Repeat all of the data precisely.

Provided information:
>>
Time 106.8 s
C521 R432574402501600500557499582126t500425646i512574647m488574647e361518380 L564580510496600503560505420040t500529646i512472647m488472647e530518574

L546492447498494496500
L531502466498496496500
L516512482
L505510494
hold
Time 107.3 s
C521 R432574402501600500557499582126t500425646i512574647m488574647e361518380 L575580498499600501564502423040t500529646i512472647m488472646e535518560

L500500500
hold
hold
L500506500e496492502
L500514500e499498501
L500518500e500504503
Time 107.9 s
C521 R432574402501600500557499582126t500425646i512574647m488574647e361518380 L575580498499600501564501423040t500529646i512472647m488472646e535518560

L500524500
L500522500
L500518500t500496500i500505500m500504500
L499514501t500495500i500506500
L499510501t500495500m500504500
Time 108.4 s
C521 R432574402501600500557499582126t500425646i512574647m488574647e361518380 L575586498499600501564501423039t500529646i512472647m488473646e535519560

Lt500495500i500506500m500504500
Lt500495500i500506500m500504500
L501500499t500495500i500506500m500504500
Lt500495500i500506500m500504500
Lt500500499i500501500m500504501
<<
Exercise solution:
Time 106.8 s
C521 R432574402501600500557499582126t500425646i512574647m488574647e361518380 L564580510496600503560505420040t500529646i512472647m488472647e530518574

L546492447498494496500
L531502466498496496500
L516512482
L505510494
hold
Time 107.3 s
C521 R432574402501600500557499582126t500425646i512574647m488574647e361518380 L575580498499600501564502423040t500529646i512472647m488472646e535518560

L500500500
hold
hold
L500506500e496492502
L500514500e499498501
L500518500e500504503
Time 107.9 s
C521 R432574402501600500557499582126t500425646i512574647m488574647e361518380 L575580498499600501564501423040t500529646i512472647m488472646e535518560

L500524500
L500522500
L500518500t500496500i500505500m500504500
L499514501t500495500i500506500
L499510501t500495500m500504500
Time 108.4 s
C521 R432574402501600500557499582126t500425646i512574647m488574647e361518380 L575586498499600501564501423039t500529646i512472647m488473646e535519560

Lt500495500i500506500m500504500
Lt500495500i500506500m500504500
L501500499t500495500i500506500m500504500
Lt500495500i500506500m500504500
Lt500500499i500501500m500504501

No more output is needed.